In order to verify whether vitamin E improves the cognitive impairment induced through aging, aged rats fed a vitamin E-supplemented diet had their learning and memory functions assessed in comparison with the aged rats fed a normal diet using a Morris water maze test. Although normal aged rats showed very poor learning ability concerning the place of a platform in the water maze apparatus, the aged rats fed the vitamin E-supplemented diet learned the place with a marked speed in only 5 trials. After old animals showed the maximum learning ability, they were kept in a normal atmosphere for 48 h without a trial followed by an assessment of their memory function using the same apparatus.
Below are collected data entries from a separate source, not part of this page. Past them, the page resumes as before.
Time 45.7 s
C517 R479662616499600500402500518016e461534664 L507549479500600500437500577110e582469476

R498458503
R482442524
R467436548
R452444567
The vitamin E-supplementation to aged rats resulted in marked retention of their maximum memory function, although normal aged rats showed a significant memory loss of about 60%. Pyrroloquinoline quinone (PQQ), which increases in the production of nerve growth factor, and protects neurons, had a similar effect on cognitive function to that of vitamin E in the aged rats. These results suggest that vitamin E may improve cognitive deficit caused through aging by not only its neuro-protecting effect but an antioxidant efficacy.
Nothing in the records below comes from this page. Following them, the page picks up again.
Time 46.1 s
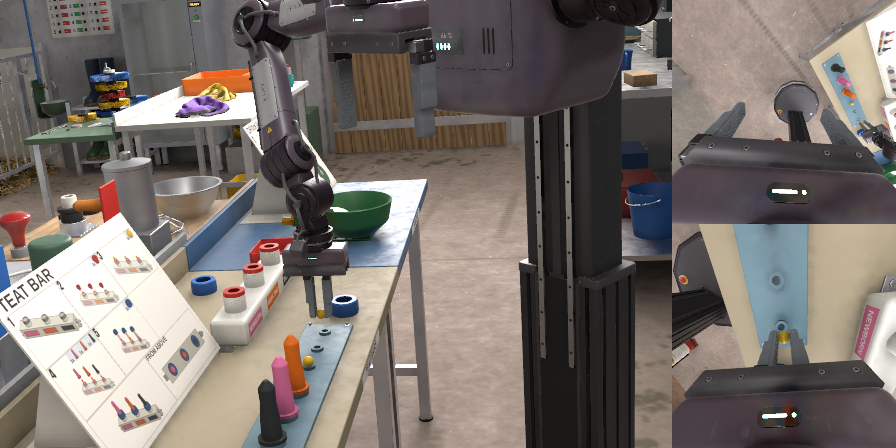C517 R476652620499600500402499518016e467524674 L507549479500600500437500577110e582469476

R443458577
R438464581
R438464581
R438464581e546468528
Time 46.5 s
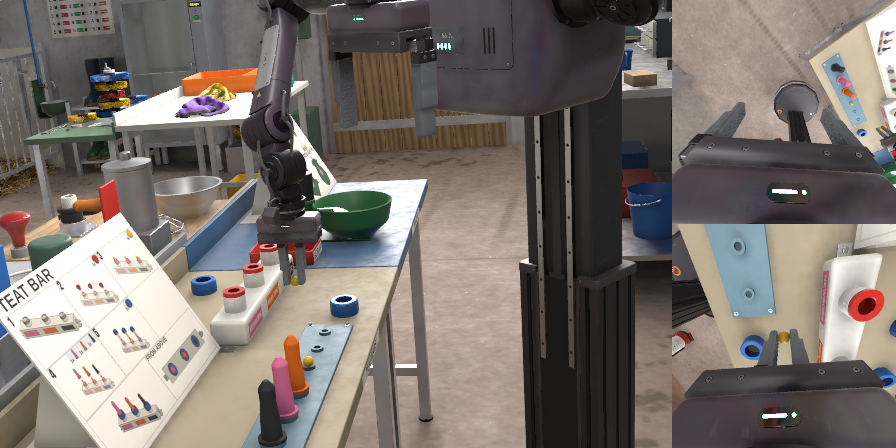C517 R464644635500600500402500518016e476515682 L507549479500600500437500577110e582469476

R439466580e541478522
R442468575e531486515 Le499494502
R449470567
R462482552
Potential physiological importance of pyrroloquinoline quinone.

Pyrroloquinoline quinone (PQQ) is a novel biofactor for which a proposition can be made for physiological importance. PQQ was first recognized as an enzyme cofactor in bacteria. It has recently been tentatively identified as a component of interstellar dust. Thus, PQQ may have been present throughout early biological conception and evolution. PQQ is also a potent plant growth factor. Consequently, for animals and humans, there has been constant exposure to PQQ. In animals, PQQ is reported to participate in a range of biological functions with apparent survival benefits (e.g., improved neonatal growth and reproductive performance). There are also benefits from PQQ supplementation related to cognitive, immune, and antioxidant functions, as well as protection from cardiac and neurological ischemic events. Although PQQ is not currently viewed as a vitamin, its involvement in cell signaling pathways, particularly those important to mitochondriogenesis in experimental animal models, may eventually provide a rationale for defining PQQ as vital to life. For humans, such evidence suggests there may be similar parallels or benefits from improving PQQ status.